< The Reasons Why SonicLabs' FeeM is Awesome >
When you think of "Sonic," you often think of speed.
Today, I want to introduce you to Sonic's product "FeeM," which is just as important as speed!
Sonic's FeeM aims to overcome the limitations of the app chain model!
So, what are the issues with app chains?
Existing app chains require you to create a chain directly (node operation, security, upgrades, etc.), which takes a lot of time and money from the development team's perspective.
However, FeeM has the following advantages:
1. Developers take 90% of the fees earned from the app.
- No separate chain is needed; you can generate revenue just by building a good app on the mainnet.
- It is designed with a structure where "traffic equals rewards," similar to YouTube.
2. The monetization structure is built into the chain.
- Automatic revenue distribution without separate logic.
- The FeeM oracle distributes accurate rewards based on gas usage per transaction.
3. Accurate gas measurement prevents double counting.

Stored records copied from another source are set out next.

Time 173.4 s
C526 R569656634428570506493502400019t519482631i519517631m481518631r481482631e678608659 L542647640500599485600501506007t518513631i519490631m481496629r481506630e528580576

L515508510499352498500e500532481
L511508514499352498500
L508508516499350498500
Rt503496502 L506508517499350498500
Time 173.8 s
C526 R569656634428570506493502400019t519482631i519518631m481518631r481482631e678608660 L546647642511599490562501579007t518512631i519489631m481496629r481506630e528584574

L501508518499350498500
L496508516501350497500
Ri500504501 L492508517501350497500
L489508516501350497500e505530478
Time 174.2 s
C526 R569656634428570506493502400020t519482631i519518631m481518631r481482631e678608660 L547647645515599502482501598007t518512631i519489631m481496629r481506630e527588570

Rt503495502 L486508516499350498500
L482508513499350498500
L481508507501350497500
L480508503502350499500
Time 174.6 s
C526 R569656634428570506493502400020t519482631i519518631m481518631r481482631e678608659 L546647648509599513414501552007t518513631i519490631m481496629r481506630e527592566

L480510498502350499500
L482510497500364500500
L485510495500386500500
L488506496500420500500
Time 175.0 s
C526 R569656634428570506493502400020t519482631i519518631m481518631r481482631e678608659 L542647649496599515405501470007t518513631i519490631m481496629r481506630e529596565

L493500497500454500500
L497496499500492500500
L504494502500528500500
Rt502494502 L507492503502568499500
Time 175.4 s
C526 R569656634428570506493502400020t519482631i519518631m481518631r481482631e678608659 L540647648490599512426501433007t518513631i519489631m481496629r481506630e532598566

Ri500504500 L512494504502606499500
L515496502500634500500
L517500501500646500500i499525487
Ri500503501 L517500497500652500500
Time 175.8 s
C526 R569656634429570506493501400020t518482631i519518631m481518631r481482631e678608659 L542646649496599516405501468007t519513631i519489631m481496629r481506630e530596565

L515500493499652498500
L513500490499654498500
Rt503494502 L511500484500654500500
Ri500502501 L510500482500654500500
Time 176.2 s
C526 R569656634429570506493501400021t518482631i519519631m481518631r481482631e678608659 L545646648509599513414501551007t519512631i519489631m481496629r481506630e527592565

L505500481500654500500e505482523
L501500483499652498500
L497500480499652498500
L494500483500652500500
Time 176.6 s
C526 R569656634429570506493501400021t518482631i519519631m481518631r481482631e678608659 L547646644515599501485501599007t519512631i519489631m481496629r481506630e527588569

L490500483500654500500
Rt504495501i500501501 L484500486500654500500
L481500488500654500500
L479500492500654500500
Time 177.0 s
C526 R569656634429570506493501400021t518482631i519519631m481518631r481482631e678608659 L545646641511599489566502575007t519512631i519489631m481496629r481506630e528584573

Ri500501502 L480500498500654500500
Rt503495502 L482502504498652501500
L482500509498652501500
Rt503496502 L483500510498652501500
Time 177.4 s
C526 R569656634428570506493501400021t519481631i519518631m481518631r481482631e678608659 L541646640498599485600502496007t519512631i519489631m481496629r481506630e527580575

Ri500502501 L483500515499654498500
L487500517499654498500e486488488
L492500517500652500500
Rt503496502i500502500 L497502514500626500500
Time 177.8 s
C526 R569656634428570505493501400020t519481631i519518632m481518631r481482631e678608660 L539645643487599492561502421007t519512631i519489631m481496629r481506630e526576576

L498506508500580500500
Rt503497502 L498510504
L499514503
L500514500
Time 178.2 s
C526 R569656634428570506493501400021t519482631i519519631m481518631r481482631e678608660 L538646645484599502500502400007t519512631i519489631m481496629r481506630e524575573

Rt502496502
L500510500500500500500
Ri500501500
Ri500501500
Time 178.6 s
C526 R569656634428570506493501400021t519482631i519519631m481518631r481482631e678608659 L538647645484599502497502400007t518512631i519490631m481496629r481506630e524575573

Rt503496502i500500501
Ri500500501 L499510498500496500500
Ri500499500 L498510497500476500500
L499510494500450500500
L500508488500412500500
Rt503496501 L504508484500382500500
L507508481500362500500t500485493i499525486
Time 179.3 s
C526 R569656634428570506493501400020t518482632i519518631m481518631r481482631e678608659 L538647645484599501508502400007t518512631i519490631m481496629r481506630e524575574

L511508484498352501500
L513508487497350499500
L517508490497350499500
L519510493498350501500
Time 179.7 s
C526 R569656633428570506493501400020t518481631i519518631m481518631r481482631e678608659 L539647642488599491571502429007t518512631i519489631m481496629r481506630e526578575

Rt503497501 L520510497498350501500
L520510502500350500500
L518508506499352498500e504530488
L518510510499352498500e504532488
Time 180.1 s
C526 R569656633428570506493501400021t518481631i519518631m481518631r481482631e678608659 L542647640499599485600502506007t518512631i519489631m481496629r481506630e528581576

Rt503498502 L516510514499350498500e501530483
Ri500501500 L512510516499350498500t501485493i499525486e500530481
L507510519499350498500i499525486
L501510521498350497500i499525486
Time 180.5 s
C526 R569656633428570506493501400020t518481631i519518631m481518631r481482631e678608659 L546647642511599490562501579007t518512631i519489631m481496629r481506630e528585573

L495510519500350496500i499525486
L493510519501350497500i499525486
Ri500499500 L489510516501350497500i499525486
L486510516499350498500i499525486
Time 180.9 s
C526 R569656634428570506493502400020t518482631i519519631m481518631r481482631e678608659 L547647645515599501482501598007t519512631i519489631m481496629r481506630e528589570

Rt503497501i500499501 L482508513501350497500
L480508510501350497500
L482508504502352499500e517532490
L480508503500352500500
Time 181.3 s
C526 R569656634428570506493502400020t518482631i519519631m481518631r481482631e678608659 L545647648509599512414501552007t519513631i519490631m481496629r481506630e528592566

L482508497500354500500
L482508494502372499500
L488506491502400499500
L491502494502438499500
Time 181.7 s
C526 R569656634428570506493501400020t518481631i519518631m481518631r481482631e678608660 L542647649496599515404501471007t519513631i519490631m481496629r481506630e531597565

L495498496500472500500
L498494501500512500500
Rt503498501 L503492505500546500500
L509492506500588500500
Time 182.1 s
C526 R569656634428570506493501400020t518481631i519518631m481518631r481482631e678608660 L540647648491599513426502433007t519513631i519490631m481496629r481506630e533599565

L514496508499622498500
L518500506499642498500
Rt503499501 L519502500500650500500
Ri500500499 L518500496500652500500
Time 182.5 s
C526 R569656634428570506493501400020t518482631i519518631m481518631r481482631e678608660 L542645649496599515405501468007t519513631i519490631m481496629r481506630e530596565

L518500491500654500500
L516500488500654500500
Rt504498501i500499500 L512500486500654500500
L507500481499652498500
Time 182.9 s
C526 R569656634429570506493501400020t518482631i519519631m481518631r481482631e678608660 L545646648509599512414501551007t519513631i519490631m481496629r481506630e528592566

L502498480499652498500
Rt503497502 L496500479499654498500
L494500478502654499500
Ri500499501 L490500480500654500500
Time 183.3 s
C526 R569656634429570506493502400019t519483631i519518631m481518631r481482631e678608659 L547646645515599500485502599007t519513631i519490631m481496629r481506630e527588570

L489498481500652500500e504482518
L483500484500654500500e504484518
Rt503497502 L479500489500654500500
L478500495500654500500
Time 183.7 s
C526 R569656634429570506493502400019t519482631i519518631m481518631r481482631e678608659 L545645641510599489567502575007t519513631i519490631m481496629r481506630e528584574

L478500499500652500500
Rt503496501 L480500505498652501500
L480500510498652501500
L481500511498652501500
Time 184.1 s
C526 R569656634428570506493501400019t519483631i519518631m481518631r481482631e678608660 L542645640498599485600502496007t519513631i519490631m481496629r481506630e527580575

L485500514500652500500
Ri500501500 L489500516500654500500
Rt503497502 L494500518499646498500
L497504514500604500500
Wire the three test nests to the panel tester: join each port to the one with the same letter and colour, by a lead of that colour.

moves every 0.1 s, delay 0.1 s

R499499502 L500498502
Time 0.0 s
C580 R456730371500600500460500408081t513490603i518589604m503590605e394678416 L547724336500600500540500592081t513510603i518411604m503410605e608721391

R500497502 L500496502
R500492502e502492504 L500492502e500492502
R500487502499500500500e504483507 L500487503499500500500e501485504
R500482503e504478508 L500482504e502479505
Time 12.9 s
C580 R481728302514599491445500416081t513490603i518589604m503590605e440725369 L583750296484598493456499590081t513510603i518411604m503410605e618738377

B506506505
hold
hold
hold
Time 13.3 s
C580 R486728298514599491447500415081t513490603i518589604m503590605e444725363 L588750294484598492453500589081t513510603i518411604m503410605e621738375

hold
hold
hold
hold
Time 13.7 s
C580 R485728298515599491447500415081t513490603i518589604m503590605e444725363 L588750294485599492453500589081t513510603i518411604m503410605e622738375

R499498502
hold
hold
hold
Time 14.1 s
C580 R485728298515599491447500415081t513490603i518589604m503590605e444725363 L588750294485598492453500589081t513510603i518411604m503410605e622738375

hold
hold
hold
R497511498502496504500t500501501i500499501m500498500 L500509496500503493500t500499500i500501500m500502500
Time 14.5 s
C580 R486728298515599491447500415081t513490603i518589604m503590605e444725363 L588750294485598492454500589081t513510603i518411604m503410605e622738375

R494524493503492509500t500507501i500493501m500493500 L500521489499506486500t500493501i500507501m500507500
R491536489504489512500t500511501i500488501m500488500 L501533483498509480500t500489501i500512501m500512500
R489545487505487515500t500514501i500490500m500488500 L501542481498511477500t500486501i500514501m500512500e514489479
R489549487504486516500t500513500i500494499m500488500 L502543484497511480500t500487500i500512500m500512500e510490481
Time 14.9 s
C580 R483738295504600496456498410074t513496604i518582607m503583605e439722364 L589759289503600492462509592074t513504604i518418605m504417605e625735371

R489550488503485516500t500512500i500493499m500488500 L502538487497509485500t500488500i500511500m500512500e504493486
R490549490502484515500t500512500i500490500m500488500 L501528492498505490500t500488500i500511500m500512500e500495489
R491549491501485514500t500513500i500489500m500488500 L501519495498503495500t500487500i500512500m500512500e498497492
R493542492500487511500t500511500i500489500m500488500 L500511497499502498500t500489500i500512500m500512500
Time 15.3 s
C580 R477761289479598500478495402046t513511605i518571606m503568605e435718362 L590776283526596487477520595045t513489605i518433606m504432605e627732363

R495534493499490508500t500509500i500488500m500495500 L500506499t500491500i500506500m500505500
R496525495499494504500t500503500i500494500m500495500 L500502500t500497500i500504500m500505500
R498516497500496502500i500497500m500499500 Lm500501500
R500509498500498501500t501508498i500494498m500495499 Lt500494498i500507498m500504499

- Rewards are distributed according to the gas ratio for each project, tracking even internal calls.
- The total distribution of fees never exceeds 100%.
*Double counting refers to the structure of tracking how much each project contributes when a transaction goes through multiple projects or contracts to allocate rewards.
With a clear revenue structure and a developer-friendly framework without infrastructure burdens, there’s no reason not to use it!
By the way, I was wondering what kind of picture to use, and I made this to congratulate @biya_air, who just became an ambassador. Hehe.